On February 21, Jacobi announced Timex was out of the computer business. His analysis was that the home computer “industry is on a kamikaze path,” to market upheavals and price wars, and his prognosis of the market for 1984 is poor. (He seems to follow Wall Street’s “consensus” that IBM will be the only computer company by 1990). He also stressed that the “prized relationship” between Timex and its retailers had to be protected from instability.
Timex did decide not to abandon its fledgling home health care products, however, presumably because there is less competition in that field, and due to its established network of drug and discount store outlets, which would provide an excellent market for such products.
Sinclair’s decision not to market its new 32-bit business-oriented computer, the QL, through Timex, was taken as a reflection on Timex’s poor performance with other Sinclair related products. Perhaps, Sinclair had gotten wind of Timex’s decision to drop computers, even before the announcement.
Jacobi has promised that Timex will honor all service under warranty and provide after-warranty service. The Timex hot line (1-800-24-TIMEX) will be maintained as long as they receive sufficient calls to justify keeping it up. Jacobi has said that Timex will reduce its prices (possibly to under $100 for the TS 2068) they won’t just dump the inventory at “fire-sale” prices.
Although comparisons of Timex with Texas Instruments are inevitable, I don’t believe Timex users should despair that there will be a drying up of software and peripherals for the TS 1000 or the 2068.

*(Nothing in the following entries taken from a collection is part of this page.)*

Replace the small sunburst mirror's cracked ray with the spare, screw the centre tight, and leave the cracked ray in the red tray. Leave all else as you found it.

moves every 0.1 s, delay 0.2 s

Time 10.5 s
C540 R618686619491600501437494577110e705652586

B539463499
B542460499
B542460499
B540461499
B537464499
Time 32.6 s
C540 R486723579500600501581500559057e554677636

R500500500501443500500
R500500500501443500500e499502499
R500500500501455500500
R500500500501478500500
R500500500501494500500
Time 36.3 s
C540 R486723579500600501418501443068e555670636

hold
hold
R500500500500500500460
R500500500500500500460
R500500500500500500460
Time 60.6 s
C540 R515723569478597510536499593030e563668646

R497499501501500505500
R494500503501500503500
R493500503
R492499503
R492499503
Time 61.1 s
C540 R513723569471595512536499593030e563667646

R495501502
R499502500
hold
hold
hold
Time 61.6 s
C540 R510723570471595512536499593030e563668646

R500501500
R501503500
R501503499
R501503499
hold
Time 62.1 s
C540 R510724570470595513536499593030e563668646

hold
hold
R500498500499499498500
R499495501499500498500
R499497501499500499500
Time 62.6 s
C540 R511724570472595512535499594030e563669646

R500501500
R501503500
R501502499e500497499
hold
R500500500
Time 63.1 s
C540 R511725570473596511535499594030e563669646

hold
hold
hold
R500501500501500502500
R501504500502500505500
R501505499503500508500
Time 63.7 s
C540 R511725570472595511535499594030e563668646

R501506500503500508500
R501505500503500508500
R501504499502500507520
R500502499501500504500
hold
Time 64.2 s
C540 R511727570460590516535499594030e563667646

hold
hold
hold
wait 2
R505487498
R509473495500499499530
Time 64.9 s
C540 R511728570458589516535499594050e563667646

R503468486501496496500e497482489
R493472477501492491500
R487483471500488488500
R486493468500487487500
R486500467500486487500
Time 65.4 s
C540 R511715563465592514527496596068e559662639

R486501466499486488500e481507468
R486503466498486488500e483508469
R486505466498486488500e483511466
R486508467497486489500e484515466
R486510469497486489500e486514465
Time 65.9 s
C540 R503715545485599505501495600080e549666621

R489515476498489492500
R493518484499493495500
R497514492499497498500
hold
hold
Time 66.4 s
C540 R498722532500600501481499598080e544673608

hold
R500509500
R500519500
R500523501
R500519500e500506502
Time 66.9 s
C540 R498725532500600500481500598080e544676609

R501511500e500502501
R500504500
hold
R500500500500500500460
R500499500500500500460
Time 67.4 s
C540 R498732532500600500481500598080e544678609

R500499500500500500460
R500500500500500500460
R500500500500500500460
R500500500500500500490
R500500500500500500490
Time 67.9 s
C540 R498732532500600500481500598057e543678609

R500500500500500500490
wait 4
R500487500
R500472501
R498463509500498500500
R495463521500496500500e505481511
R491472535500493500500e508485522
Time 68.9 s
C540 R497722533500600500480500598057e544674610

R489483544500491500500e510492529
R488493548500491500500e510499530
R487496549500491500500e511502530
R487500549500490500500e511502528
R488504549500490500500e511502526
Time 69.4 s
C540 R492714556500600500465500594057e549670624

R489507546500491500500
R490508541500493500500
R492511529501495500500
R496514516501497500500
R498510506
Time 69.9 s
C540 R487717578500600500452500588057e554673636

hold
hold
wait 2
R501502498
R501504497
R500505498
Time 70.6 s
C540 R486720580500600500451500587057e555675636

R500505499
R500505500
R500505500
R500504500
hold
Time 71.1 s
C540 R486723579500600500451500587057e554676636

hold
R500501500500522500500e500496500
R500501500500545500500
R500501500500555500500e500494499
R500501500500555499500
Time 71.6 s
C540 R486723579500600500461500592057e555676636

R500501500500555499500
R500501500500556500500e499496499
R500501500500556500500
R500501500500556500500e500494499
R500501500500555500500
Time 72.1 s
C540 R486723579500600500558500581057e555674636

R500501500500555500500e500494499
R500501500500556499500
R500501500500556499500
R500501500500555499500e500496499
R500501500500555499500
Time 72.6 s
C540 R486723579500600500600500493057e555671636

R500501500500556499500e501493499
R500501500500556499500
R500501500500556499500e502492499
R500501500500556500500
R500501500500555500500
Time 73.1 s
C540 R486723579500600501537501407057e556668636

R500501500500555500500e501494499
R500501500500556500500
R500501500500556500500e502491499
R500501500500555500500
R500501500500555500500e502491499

Don’t forget that Sinclair was around in England long before (relatively) anyone heard of the TS 1000. Sinclair is still actively marketing the ZX-81 and Spectrum computers around the world. With the withdrawal of Timex, there is nothing to stop Sinclair from marketing computers in the U.S. There is also a vast third-party industry of software and peripherals makers for Timex and Sinclair computers. Perhaps the worst effect is that the future of the TS 2068 is uncertain. While the 2068 is a definite improvement over the Sinclair Spectrum, Sinclair may not be able to or may not have the desire to obtain the rights to the 2068 from Timex.
The TI 99-4A was a computer with a lot of inherent limitations, very little third-party support, not much software, and a very low performance-to-price-ratio. Yet there are still rumors that companies are negotiating for the rights to the 99-4A, and Atari and others are making software for the computer. With all the advantages of the TS 2068, a new company may seek rights to Timex/Sinclair Technology. The final analysis, what have we lost-if Sinclair or another company actively market ZX-81 and Spectrum-type computers and peripherals in the U.S.
- The Timex hot line.
- Timex Ramblings newsletter (no great loss from what I’ve seen).
- The apparently ineffective marketing and long development times of the people at Timex.
- And perhaps most substantially, Timex and Sinclair users in America, as a whole, stand to lose some amount of respect from other computer users.
I’ve already had friends who have said to me, “see, I told you Timex would never make it,” and “You ought to change the name of your magazine to TRS-80 Horizons.” Same people can only respect big names like IBM, Apple, and Radio Shack.
As far as I’m concerned, that’s not much of a loss.